In Part 1, I introduced VTune, the profiling workflow, and the program to be profiled. The first step of the profiling workflow is building the target program. It’s important that the target is built with compiler optimizations turned on. In this part, I’ll provide an introduction to analysis types.
Before you do anything, you have to define the purpose of profiling. What are you looking for? In this tutorial, you’ll be looking for hotspots. A hotspot (or hot spot) is a region of a computer program or computer system that causes an amount of activity that is significant with respect to the rest of the system. This definition is more general than the one mentioned in Wikipedia. Typically, the activity of interest is program execution.
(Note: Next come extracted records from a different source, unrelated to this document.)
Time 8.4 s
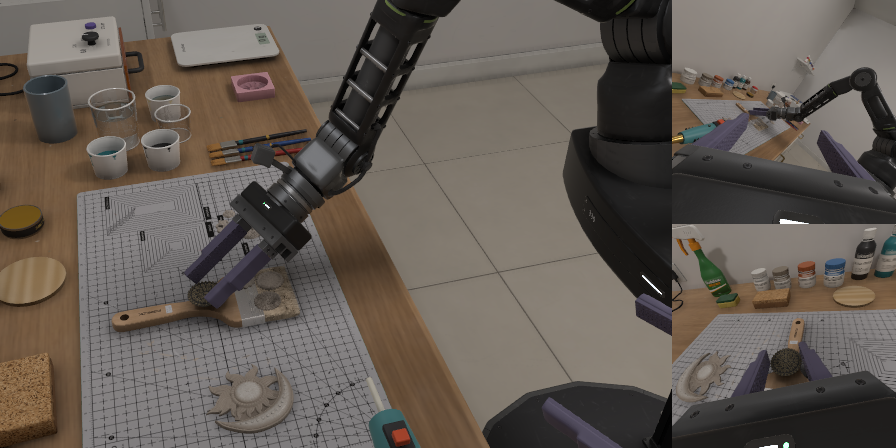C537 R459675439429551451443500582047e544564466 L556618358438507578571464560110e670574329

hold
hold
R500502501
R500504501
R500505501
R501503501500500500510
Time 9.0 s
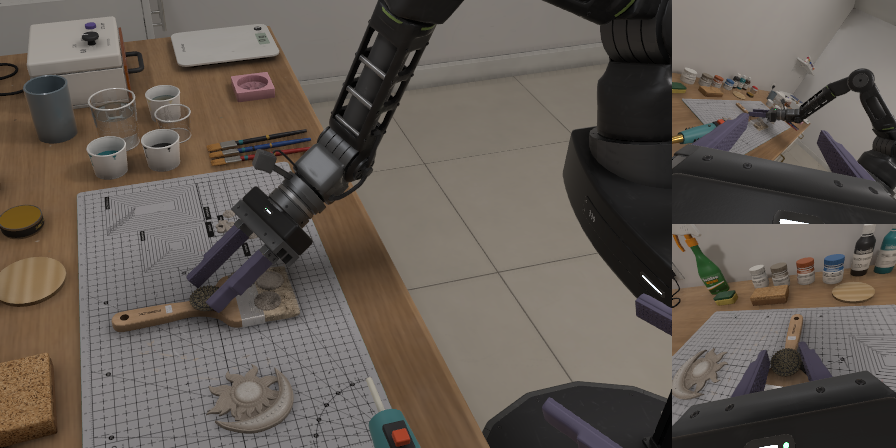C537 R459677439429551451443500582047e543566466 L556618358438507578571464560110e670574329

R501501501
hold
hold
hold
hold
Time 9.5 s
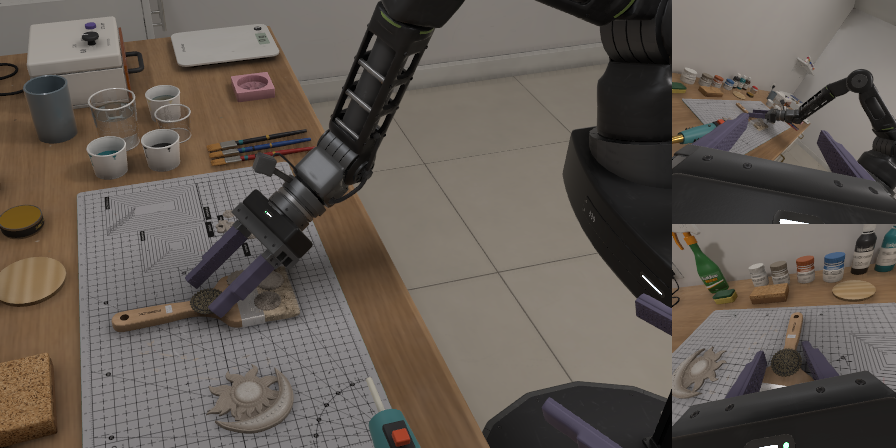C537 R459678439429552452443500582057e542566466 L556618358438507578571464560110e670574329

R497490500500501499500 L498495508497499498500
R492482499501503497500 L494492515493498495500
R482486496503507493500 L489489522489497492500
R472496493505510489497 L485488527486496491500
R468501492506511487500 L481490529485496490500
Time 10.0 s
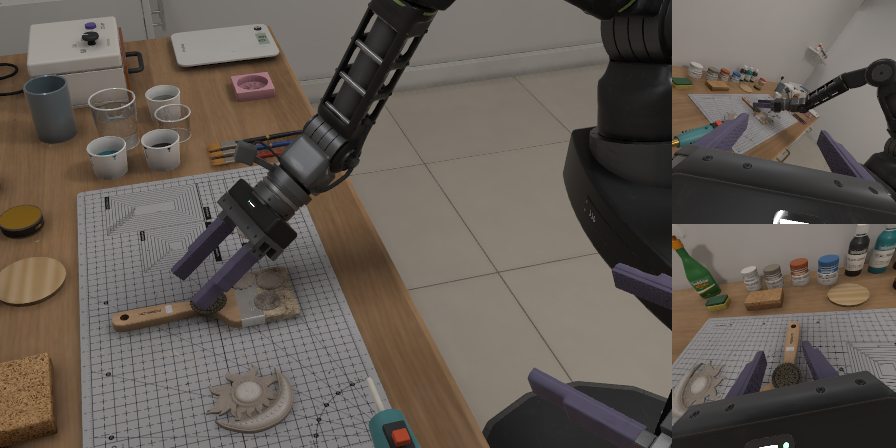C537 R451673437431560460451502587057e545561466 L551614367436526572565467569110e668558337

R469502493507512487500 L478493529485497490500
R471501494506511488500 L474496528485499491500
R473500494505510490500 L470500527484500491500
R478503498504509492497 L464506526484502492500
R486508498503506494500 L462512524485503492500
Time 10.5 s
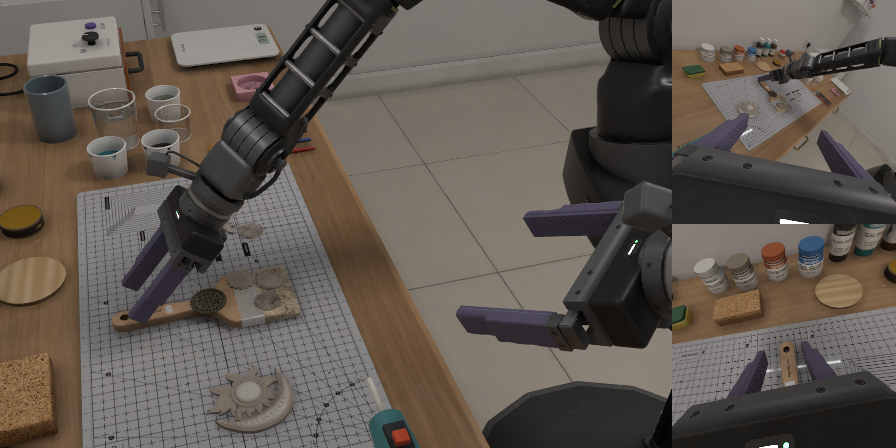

In this case, a hotspot would be a region of the program in which a significant portion of the total execution time is spent in.
Finding hotspots is not the only possible reason to profile. Other reasons include finding errors, discovering parallelization opportunities, understanding how threads or processes interact with each other, and analyzing the utilization of particular I/O devices or system resources. If you want to improve performance but not sure where to start, you can refer to the performance tuning methodology.
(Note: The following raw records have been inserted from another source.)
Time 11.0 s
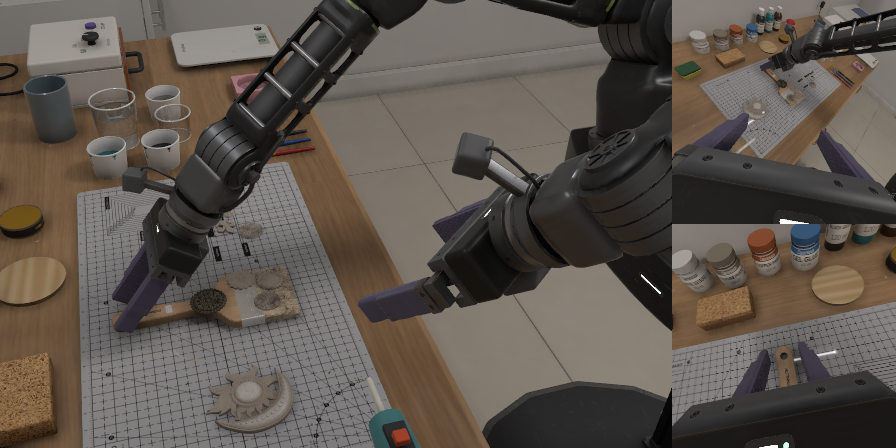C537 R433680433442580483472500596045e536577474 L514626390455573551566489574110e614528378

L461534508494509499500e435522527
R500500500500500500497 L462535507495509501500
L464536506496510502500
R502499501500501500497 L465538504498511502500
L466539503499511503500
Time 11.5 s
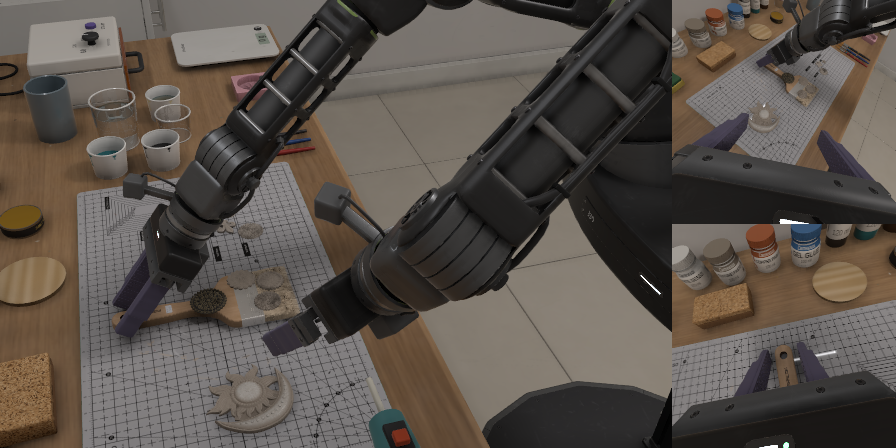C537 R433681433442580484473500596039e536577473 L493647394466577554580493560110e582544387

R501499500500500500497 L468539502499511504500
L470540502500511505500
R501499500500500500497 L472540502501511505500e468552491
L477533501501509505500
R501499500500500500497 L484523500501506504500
In this tutorial, I’ll show you how to find performance hotspots in the password cracking program.
VTune Projects and Analyses
A VTune project is a collection of analyses. A project has only two properties: a name and a directory where analyses results are stored. So go ahead and create a project and name it whatever you want (stay calm and choose a descriptive name).
A VTune analysis is a pair of configuration and profiling results (which are generated after target terminates). In the VTune GUI, you will see two tab for configuring an analysis called Analysis Target and Analysis Type. Go to the Analysis Target tab and select the appropriate options as discussed in here.
The are three techniques for profiling: sampling, instrumentation, and software event subscription. Sampling is the process of periodically interrupting execution to capture the state of the program or system at the point of interruption. Instrumentation is the process of inserting pieces of code, called instruments, into the program at locations of interest. These instruments gets executed along with the program and collect information about its behavior. Typically, instrumentation is much more accurate than sampling but has a much larger overhead. VTune uses both techniques. It uses Pin to handle instrumentation and manage the execution of the target process. Software event subscription requires that the runtime or the operating system to report events about the behavior of the system. The profiler can subscribe callbacks to listen to some of these events. VTune supports this method of profiling through Instrumentation and Tracing Technology (ITT) APIs. There are two ways to do sampling:
Time-Based Sampling (TBS)
Time-based sampling, also known as Software Collection or User-Mode Sampling and Tracing Collection, uses the timer interrupt to interrupt all threads of a process and capture the required information. It’s described as user-mode sampling because it does not require a kernel-mode driver to capture samples (as opposed to event-based sampling).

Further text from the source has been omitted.